By now, the answer should be obvious. From the perspective of net benefits, they are both freeloaders. There are a host of approximations in the above calculations, but the bottom line is clear: low- to middle-income workers benefit massively from redistribution in both Medicare and Medicaid. On an annual basis, it seems like Medicare beneficiaries are freeloading even more than Medicaid beneficiaries, primarily because Medicare is more generous and because Medicare beneficiaries are older and hence consume more health care. From a lifetime perspective, however, Alice is a bit more of a freeloader than Beatrice because she will benefit both from Medicaid for ten years and then from Medicare for the rest of her life.
(In the example above, I had Alice work for thirty years and then go on Medicaid for ten. If she worked for ten and went on Medicaid for thirty, you would get similar results. Then her total benefits would be 3 x $47,000 = $141,000, her contributions would be $2,000, her total transfer would be $139,000—still less than Beatrice’s total Medicare transfer—are her annual transfer would $4,600. The major driving factor is simply that Medicaid isn’t that generous.)

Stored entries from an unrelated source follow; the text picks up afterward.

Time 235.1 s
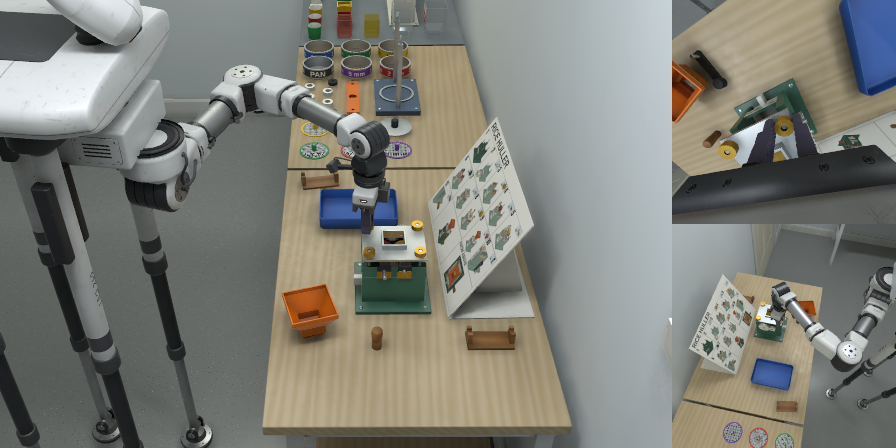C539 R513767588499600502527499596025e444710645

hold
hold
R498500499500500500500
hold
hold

The moral of the story is that if you follow the money, almost everyone is a freeloader; by this criterion, there’s no meaningful distinction between Social Security and Medicare, on the one hand, and welfare programs, on the other hand.
But from my perspective, neither Alice nor Beatrice is a freeloader. The right way to look at Social Security, Medicare, and Medicaid, in my opinion, is as insurance programs. They protect people against risks that may not materialize until decades in the future (unemployment, disability, death of a spouse, poor health, health care inflation, etc.). When Alice and Beatrice entered the workforce at age twenty-five, neither one could know which of the two would lose her job thirty years later, so they both benefit equally from the existence of Medicaid. I guess if someone never has any intention of working but plans to simply live off of welfare programs you could call her a freeloader, but given the paucity of the current safety net I don’t think that’s a viable strategy in this country.
As I wrote in yesterday’s post, Americans like the things that government spends money on, but they claim not to like government, which leads to our current political mess. In White House Burning, we argue that providing social insurance is an essential and valuable function of the federal government. If people realize that the government’s principal activity is protecting them against long-term risks through programs that they already like, they may change their opinions of the government and their willingness to pay for it. We can all dream.
* I have not read the book, but I did read the paper.
** In 2010, general revenue contributions to Medicare were $213 billion, which is 16 percent of total tax revenues, excluding payroll taxes, of $1,298 billion. Those figures are from the OMB Fiscal Year 2012 budget, Historical Tables, Tables 2.1 and 13.1.
*** In 2010, federal spending on Medicaid was $273 billion. That’s from Table 11.3.
**** Total Medicaid spending in 2009 was $251 billion (Table 11.3). Long-term care spending was $122 billion.
***** It is appropriate to subtract out Medicaid long-term care benefits because Medicaid is the long-term care safety net for Medicare beneficiaries, so the value of those benefits is the same for Medicaid and Medicare enrollees.